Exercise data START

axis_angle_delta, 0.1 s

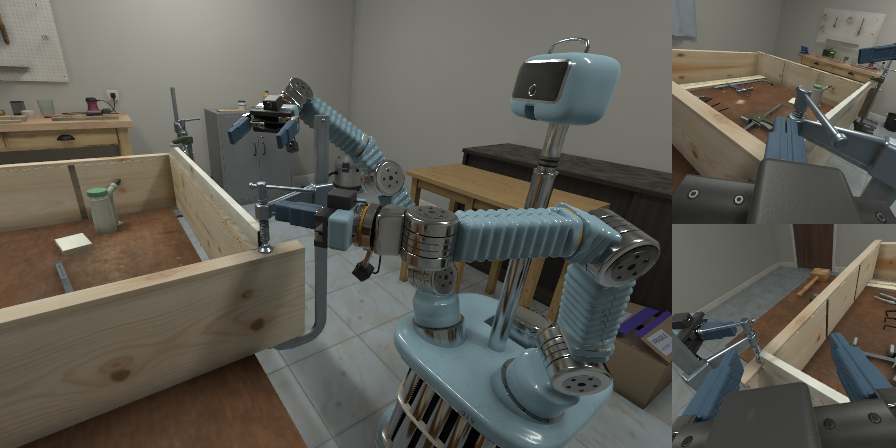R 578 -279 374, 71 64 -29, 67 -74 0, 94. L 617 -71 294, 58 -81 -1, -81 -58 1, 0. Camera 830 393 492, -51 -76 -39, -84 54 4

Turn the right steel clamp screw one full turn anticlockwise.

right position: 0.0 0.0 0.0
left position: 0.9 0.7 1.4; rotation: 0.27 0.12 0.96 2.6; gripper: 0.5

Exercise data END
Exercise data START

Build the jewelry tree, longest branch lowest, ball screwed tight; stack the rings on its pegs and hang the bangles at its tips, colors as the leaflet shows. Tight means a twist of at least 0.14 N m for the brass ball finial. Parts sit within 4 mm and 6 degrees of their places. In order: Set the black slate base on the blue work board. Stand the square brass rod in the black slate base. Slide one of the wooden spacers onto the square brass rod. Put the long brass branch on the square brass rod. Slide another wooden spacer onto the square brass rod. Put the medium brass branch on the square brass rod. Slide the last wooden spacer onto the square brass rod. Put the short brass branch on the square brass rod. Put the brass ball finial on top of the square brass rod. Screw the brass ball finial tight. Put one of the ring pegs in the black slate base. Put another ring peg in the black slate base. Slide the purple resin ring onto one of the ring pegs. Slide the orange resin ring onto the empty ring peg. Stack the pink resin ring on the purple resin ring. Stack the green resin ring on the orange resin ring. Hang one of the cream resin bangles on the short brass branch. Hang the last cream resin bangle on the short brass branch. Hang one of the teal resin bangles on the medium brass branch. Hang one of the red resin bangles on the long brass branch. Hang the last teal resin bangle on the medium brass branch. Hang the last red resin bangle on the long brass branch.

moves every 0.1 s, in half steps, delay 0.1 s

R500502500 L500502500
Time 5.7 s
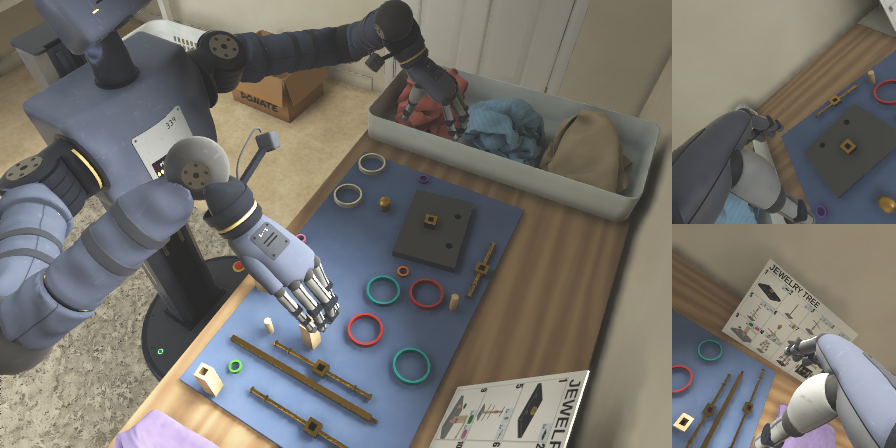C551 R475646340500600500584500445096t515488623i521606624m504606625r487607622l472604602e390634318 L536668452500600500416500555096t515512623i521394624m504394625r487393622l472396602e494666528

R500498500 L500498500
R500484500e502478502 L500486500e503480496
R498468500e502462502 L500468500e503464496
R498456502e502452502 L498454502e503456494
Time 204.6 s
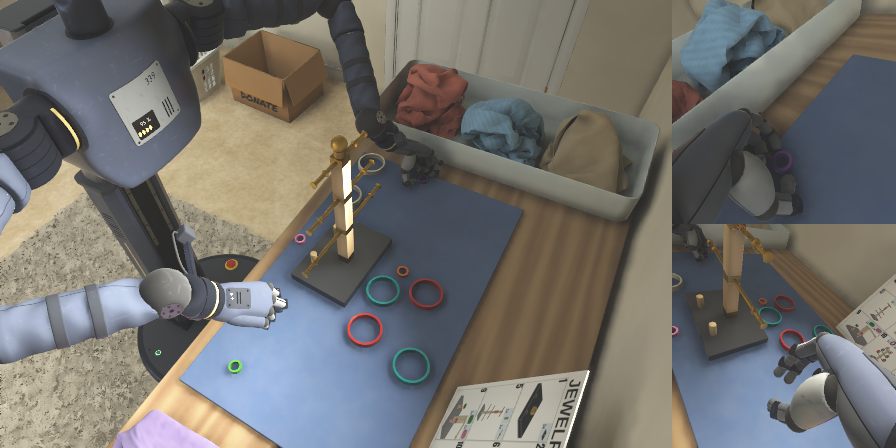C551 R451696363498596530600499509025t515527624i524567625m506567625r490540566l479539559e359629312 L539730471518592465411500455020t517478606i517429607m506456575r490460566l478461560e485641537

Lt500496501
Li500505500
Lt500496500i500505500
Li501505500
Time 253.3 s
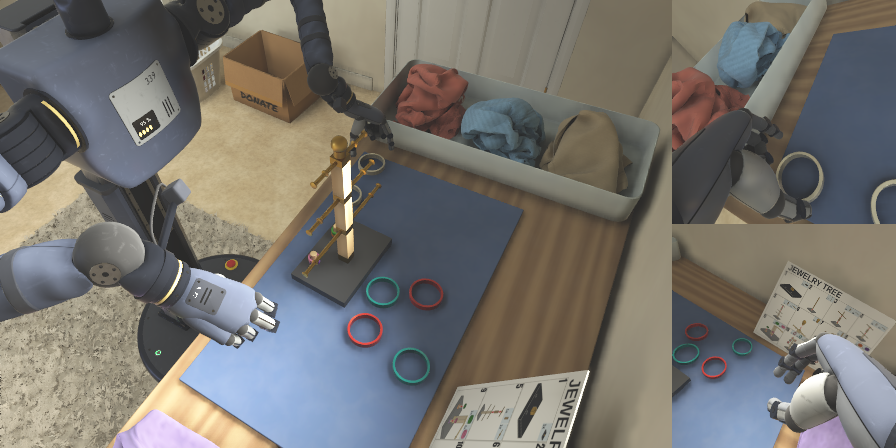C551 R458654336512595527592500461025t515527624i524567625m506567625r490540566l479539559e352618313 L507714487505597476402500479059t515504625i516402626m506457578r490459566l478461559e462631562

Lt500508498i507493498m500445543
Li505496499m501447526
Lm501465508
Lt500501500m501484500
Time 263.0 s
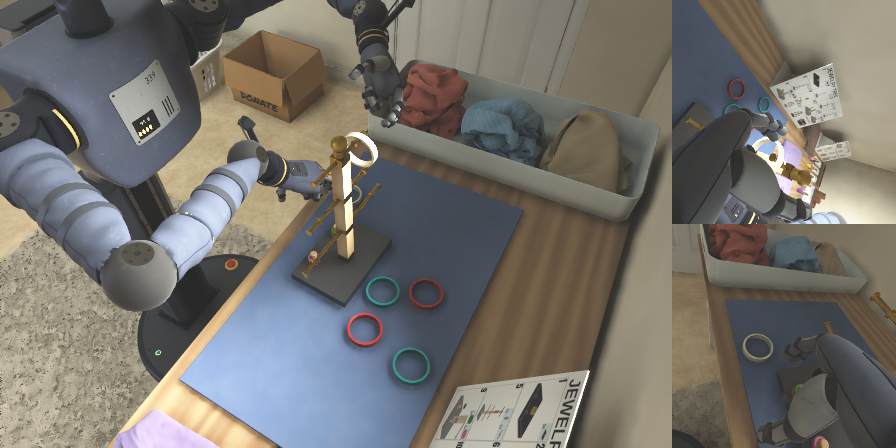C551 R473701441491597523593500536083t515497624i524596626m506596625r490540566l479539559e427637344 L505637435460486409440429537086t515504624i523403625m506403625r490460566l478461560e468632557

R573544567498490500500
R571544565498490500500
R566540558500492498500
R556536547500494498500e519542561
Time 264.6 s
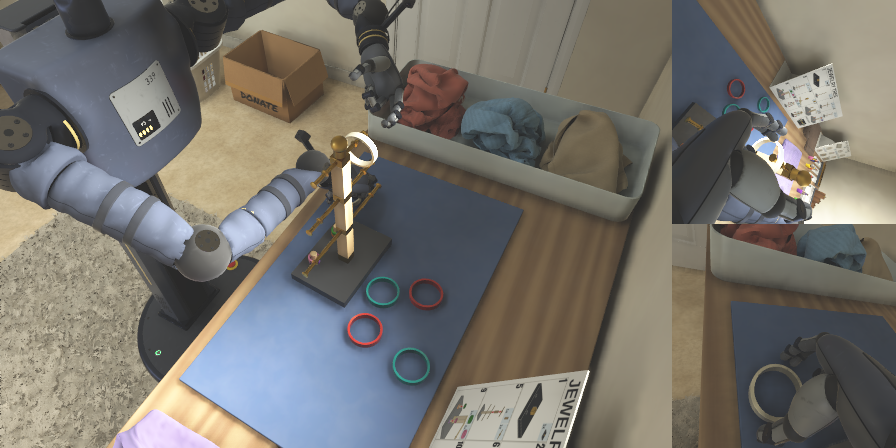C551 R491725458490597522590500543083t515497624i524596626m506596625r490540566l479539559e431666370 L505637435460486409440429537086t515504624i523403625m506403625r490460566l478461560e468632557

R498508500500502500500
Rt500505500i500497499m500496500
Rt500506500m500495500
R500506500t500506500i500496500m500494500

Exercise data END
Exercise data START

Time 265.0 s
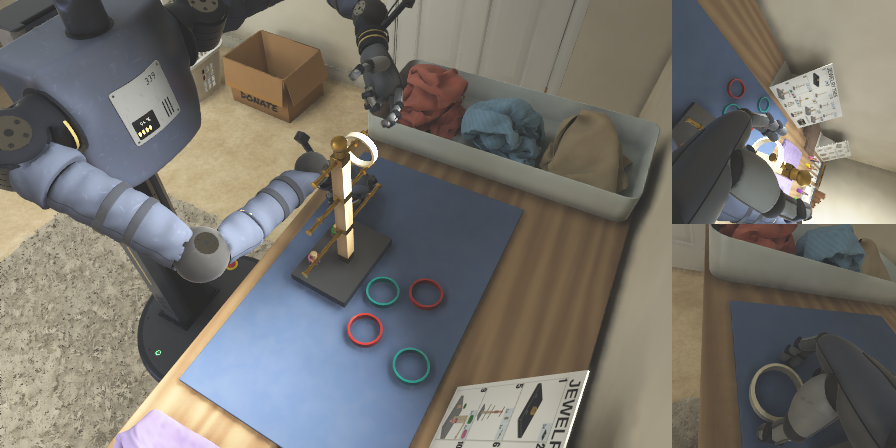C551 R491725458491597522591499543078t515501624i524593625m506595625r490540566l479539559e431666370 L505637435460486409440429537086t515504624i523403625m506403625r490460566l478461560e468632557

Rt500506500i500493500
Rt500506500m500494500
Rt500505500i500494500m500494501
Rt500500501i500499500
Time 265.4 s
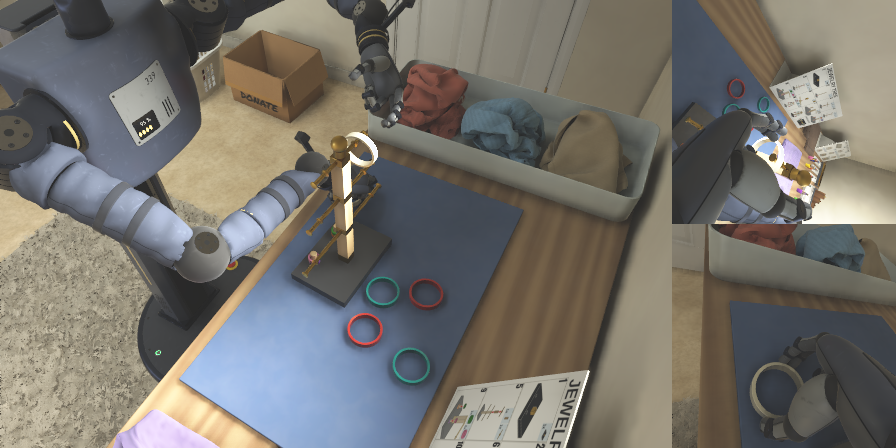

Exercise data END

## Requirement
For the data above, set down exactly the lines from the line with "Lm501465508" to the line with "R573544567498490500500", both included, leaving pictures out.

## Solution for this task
Lm501465508
Lt500501500m501484500
Time 263.0 s
C551 R473701441491597523593500536083t515497624i524596626m506596625r490540566l479539559e427637344 L505637435460486409440429537086t515504624i523403625m506403625r490460566l478461560e468632557

R573544567498490500500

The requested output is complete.